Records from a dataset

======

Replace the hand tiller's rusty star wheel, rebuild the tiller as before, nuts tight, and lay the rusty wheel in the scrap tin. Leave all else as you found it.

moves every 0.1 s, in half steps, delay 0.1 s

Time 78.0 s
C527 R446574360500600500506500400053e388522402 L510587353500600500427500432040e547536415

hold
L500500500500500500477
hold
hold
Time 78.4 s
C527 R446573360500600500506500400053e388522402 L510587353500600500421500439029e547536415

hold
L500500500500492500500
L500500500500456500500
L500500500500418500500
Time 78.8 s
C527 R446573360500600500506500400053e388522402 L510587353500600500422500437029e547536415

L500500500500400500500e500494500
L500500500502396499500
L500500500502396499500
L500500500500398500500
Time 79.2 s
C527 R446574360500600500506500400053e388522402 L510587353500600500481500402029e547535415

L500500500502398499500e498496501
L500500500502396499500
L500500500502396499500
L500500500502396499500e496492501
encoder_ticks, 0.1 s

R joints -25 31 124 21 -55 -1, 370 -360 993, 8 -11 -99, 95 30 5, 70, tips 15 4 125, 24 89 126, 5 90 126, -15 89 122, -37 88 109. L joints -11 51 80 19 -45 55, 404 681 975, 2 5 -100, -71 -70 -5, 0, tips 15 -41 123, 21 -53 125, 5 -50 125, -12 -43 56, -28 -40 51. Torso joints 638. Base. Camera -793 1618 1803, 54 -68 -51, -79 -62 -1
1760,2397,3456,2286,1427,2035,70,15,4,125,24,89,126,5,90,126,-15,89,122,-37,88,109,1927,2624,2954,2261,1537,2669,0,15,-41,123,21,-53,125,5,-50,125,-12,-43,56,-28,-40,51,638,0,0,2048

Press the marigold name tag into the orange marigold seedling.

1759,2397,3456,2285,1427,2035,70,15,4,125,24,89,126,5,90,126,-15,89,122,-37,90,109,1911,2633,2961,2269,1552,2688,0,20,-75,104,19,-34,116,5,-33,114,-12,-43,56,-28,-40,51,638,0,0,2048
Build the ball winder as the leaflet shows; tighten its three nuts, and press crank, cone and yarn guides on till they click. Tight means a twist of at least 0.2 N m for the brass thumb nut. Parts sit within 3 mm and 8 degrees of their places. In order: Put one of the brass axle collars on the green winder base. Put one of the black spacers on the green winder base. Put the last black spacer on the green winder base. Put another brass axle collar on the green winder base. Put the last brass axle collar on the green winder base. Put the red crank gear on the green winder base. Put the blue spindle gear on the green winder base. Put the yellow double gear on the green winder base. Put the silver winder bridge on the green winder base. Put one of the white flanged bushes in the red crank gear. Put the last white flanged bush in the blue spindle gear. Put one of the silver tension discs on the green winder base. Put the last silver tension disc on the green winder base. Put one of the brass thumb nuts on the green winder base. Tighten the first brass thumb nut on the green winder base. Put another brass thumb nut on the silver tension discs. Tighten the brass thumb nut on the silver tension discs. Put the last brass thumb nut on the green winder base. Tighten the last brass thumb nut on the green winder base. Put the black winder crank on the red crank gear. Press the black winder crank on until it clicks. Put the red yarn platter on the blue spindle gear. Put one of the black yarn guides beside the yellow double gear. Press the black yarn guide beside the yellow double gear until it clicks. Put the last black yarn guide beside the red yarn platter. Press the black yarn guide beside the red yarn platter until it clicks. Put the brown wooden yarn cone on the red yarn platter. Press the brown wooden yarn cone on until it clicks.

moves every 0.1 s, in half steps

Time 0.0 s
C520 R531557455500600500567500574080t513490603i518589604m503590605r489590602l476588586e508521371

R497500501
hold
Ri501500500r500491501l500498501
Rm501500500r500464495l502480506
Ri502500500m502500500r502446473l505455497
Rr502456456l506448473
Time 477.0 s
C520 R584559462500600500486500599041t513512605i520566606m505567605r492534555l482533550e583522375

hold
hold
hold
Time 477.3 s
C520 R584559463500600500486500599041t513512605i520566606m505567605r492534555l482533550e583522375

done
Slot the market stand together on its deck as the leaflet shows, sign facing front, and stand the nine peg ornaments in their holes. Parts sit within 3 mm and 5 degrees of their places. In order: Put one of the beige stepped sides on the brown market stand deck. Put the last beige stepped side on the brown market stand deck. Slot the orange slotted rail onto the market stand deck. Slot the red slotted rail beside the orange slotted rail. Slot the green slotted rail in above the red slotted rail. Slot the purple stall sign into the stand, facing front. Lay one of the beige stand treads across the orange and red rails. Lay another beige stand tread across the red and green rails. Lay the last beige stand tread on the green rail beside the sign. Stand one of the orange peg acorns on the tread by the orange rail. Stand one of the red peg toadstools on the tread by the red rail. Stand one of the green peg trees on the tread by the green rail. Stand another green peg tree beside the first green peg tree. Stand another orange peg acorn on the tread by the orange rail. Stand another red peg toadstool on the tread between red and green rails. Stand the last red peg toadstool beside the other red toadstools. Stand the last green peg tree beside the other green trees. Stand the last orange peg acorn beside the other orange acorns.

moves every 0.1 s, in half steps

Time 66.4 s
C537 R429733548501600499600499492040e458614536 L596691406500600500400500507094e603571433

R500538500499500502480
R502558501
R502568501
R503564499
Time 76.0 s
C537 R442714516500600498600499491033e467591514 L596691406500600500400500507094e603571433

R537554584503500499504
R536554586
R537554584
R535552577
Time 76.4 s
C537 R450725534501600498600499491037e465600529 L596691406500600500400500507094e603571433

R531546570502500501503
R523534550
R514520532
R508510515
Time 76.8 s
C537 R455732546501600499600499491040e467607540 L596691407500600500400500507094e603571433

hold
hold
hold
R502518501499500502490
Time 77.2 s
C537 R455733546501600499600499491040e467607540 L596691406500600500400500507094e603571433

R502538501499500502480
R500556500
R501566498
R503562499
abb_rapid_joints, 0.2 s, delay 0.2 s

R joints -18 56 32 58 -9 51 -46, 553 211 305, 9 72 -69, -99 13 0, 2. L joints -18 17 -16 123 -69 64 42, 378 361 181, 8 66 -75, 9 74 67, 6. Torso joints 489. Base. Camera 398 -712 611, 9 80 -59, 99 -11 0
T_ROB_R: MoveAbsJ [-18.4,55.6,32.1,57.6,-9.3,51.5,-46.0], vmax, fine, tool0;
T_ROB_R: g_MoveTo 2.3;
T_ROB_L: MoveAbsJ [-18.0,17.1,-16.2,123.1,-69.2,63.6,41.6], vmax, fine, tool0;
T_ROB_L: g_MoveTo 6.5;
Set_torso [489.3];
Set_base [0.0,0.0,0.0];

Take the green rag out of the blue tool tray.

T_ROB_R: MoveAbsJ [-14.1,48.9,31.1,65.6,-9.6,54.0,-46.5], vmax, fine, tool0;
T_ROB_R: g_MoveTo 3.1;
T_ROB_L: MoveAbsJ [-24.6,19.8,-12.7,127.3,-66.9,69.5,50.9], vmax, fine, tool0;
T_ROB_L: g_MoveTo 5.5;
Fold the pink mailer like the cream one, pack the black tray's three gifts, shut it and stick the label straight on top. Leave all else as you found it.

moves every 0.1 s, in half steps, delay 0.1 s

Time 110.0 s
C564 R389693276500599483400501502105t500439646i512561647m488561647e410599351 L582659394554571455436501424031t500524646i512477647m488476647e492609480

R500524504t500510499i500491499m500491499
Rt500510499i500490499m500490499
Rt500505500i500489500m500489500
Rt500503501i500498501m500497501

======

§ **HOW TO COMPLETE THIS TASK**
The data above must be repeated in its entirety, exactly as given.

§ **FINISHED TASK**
Replace the hand tiller's rusty star wheel, rebuild the tiller as before, nuts tight, and lay the rusty wheel in the scrap tin. Leave all else as you found it.

moves every 0.1 s, in half steps, delay 0.1 s

Time 78.0 s
C527 R446574360500600500506500400053e388522402 L510587353500600500427500432040e547536415

hold
L500500500500500500477
hold
hold
Time 78.4 s
C527 R446573360500600500506500400053e388522402 L510587353500600500421500439029e547536415

hold
L500500500500492500500
L500500500500456500500
L500500500500418500500
Time 78.8 s
C527 R446573360500600500506500400053e388522402 L510587353500600500422500437029e547536415

L500500500500400500500e500494500
L500500500502396499500
L500500500502396499500
L500500500500398500500
Time 79.2 s
C527 R446574360500600500506500400053e388522402 L510587353500600500481500402029e547535415

L500500500502398499500e498496501
L500500500502396499500
L500500500502396499500
L500500500502396499500e496492501
encoder_ticks, 0.1 s

R joints -25 31 124 21 -55 -1, 370 -360 993, 8 -11 -99, 95 30 5, 70, tips 15 4 125, 24 89 126, 5 90 126, -15 89 122, -37 88 109. L joints -11 51 80 19 -45 55, 404 681 975, 2 5 -100, -71 -70 -5, 0, tips 15 -41 123, 21 -53 125, 5 -50 125, -12 -43 56, -28 -40 51. Torso joints 638. Base. Camera -793 1618 1803, 54 -68 -51, -79 -62 -1
1760,2397,3456,2286,1427,2035,70,15,4,125,24,89,126,5,90,126,-15,89,122,-37,88,109,1927,2624,2954,2261,1537,2669,0,15,-41,123,21,-53,125,5,-50,125,-12,-43,56,-28,-40,51,638,0,0,2048

Press the marigold name tag into the orange marigold seedling.

1759,2397,3456,2285,1427,2035,70,15,4,125,24,89,126,5,90,126,-15,89,122,-37,90,109,1911,2633,2961,2269,1552,2688,0,20,-75,104,19,-34,116,5,-33,114,-12,-43,56,-28,-40,51,638,0,0,2048
Build the ball winder as the leaflet shows; tighten its three nuts, and press crank, cone and yarn guides on till they click. Tight means a twist of at least 0.2 N m for the brass thumb nut. Parts sit within 3 mm and 8 degrees of their places. In order: Put one of the brass axle collars on the green winder base. Put one of the black spacers on the green winder base. Put the last black spacer on the green winder base. Put another brass axle collar on the green winder base. Put the last brass axle collar on the green winder base. Put the red crank gear on the green winder base. Put the blue spindle gear on the green winder base. Put the yellow double gear on the green winder base. Put the silver winder bridge on the green winder base. Put one of the white flanged bushes in the red crank gear. Put the last white flanged bush in the blue spindle gear. Put one of the silver tension discs on the green winder base. Put the last silver tension disc on the green winder base. Put one of the brass thumb nuts on the green winder base. Tighten the first brass thumb nut on the green winder base. Put another brass thumb nut on the silver tension discs. Tighten the brass thumb nut on the silver tension discs. Put the last brass thumb nut on the green winder base. Tighten the last brass thumb nut on the green winder base. Put the black winder crank on the red crank gear. Press the black winder crank on until it clicks. Put the red yarn platter on the blue spindle gear. Put one of the black yarn guides beside the yellow double gear. Press the black yarn guide beside the yellow double gear until it clicks. Put the last black yarn guide beside the red yarn platter. Press the black yarn guide beside the red yarn platter until it clicks. Put the brown wooden yarn cone on the red yarn platter. Press the brown wooden yarn cone on until it clicks.

moves every 0.1 s, in half steps

Time 0.0 s
C520 R531557455500600500567500574080t513490603i518589604m503590605r489590602l476588586e508521371

R497500501
hold
Ri501500500r500491501l500498501
Rm501500500r500464495l502480506
Ri502500500m502500500r502446473l505455497
Rr502456456l506448473
Time 477.0 s
C520 R584559462500600500486500599041t513512605i520566606m505567605r492534555l482533550e583522375

hold
hold
hold
Time 477.3 s
C520 R584559463500600500486500599041t513512605i520566606m505567605r492534555l482533550e583522375

done
Slot the market stand together on its deck as the leaflet shows, sign facing front, and stand the nine peg ornaments in their holes. Parts sit within 3 mm and 5 degrees of their places. In order: Put one of the beige stepped sides on the brown market stand deck. Put the last beige stepped side on the brown market stand deck. Slot the orange slotted rail onto the market stand deck. Slot the red slotted rail beside the orange slotted rail. Slot the green slotted rail in above the red slotted rail. Slot the purple stall sign into the stand, facing front. Lay one of the beige stand treads across the orange and red rails. Lay another beige stand tread across the red and green rails. Lay the last beige stand tread on the green rail beside the sign. Stand one of the orange peg acorns on the tread by the orange rail. Stand one of the red peg toadstools on the tread by the red rail. Stand one of the green peg trees on the tread by the green rail. Stand another green peg tree beside the first green peg tree. Stand another orange peg acorn on the tread by the orange rail. Stand another red peg toadstool on the tread between red and green rails. Stand the last red peg toadstool beside the other red toadstools. Stand the last green peg tree beside the other green trees. Stand the last orange peg acorn beside the other orange acorns.

moves every 0.1 s, in half steps

Time 66.4 s
C537 R429733548501600499600499492040e458614536 L596691406500600500400500507094e603571433

R500538500499500502480
R502558501
R502568501
R503564499
Time 76.0 s
C537 R442714516500600498600499491033e467591514 L596691406500600500400500507094e603571433

R537554584503500499504
R536554586
R537554584
R535552577
Time 76.4 s
C537 R450725534501600498600499491037e465600529 L596691406500600500400500507094e603571433

R531546570502500501503
R523534550
R514520532
R508510515
Time 76.8 s
C537 R455732546501600499600499491040e467607540 L596691407500600500400500507094e603571433

hold
hold
hold
R502518501499500502490
Time 77.2 s
C537 R455733546501600499600499491040e467607540 L596691406500600500400500507094e603571433

R502538501499500502480
R500556500
R501566498
R503562499
abb_rapid_joints, 0.2 s, delay 0.2 s

R joints -18 56 32 58 -9 51 -46, 553 211 305, 9 72 -69, -99 13 0, 2. L joints -18 17 -16 123 -69 64 42, 378 361 181, 8 66 -75, 9 74 67, 6. Torso joints 489. Base. Camera 398 -712 611, 9 80 -59, 99 -11 0
T_ROB_R: MoveAbsJ [-18.4,55.6,32.1,57.6,-9.3,51.5,-46.0], vmax, fine, tool0;
T_ROB_R: g_MoveTo 2.3;
T_ROB_L: MoveAbsJ [-18.0,17.1,-16.2,123.1,-69.2,63.6,41.6], vmax, fine, tool0;
T_ROB_L: g_MoveTo 6.5;
Set_torso [489.3];
Set_base [0.0,0.0,0.0];

Take the green rag out of the blue tool tray.

T_ROB_R: MoveAbsJ [-14.1,48.9,31.1,65.6,-9.6,54.0,-46.5], vmax, fine, tool0;
T_ROB_R: g_MoveTo 3.1;
T_ROB_L: MoveAbsJ [-24.6,19.8,-12.7,127.3,-66.9,69.5,50.9], vmax, fine, tool0;
T_ROB_L: g_MoveTo 5.5;
Fold the pink mailer like the cream one, pack the black tray's three gifts, shut it and stick the label straight on top. Leave all else as you found it.

moves every 0.1 s, in half steps, delay 0.1 s

Time 110.0 s
C564 R389693276500599483400501502105t500439646i512561647m488561647e410599351 L582659394554571455436501424031t500524646i512477647m488476647e492609480

R500524504t500510499i500491499m500491499
Rt500510499i500490499m500490499
Rt500505500i500489500m500489500
Rt500503501i500498501m500497501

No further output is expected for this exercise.